The primary goal of the breeding project that created HX-9 Tomato, was to obtain short-season promiscuously-pollinating determinate bicolor tomatoes that can ripen in Cache Valley.

Origin of Material

The tomato variety Jagoka was identified during a frost/cold tolerance trial as being a variety that grows very well and is highly productive in Cache Valley. Its flowers were highly attractive to bumblebees. It is determinate and bears very early red saladette sized fruits. Jagodka was originally developed in Russia. It is currently my main market tomato.

The heirloom tomato variety Hillbilly (or Virginia Sweets) is a super-long season indeterminate beefsteak that has bicolor (red/yellow) fruits and an open flower structure, making it in theory more susceptible to promiscuous pollination.

A Hillbilly flower was manually pollinated with pollen from Jagoka. The F1 was selfed.
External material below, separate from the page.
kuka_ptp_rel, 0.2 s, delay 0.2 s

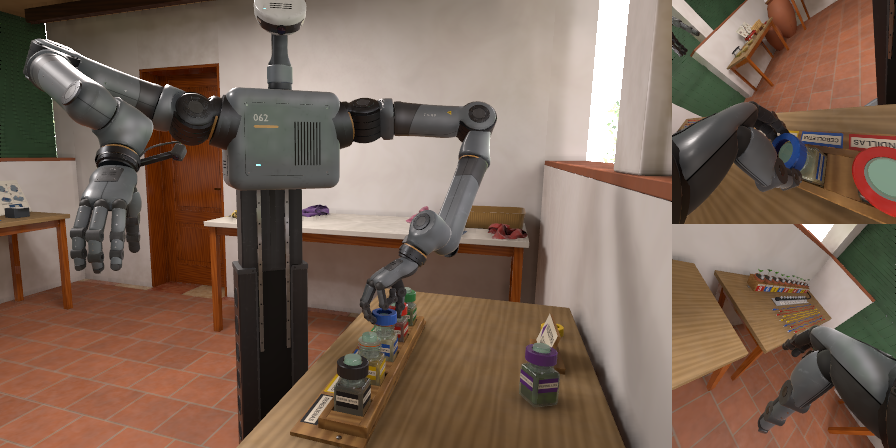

Description and Selection Process

HX-9 Tomato originated from one F2 plant. This plant was selected from the F2 offspring because it combined a whole string of recessive traits that the project was hoping to achieve: Determinate growth habit, bicolor fruits, open flowers, and exerted stigma (all fixed recessive traits). Additionally, the plant was the earliest to produce fruit, and the most productive overall. The fruits were large. It had a showy floral display, and big flower petals. Days To Maturity, fruit size, and productivity are QTL traits, so ongoing segregation in those traits is possible.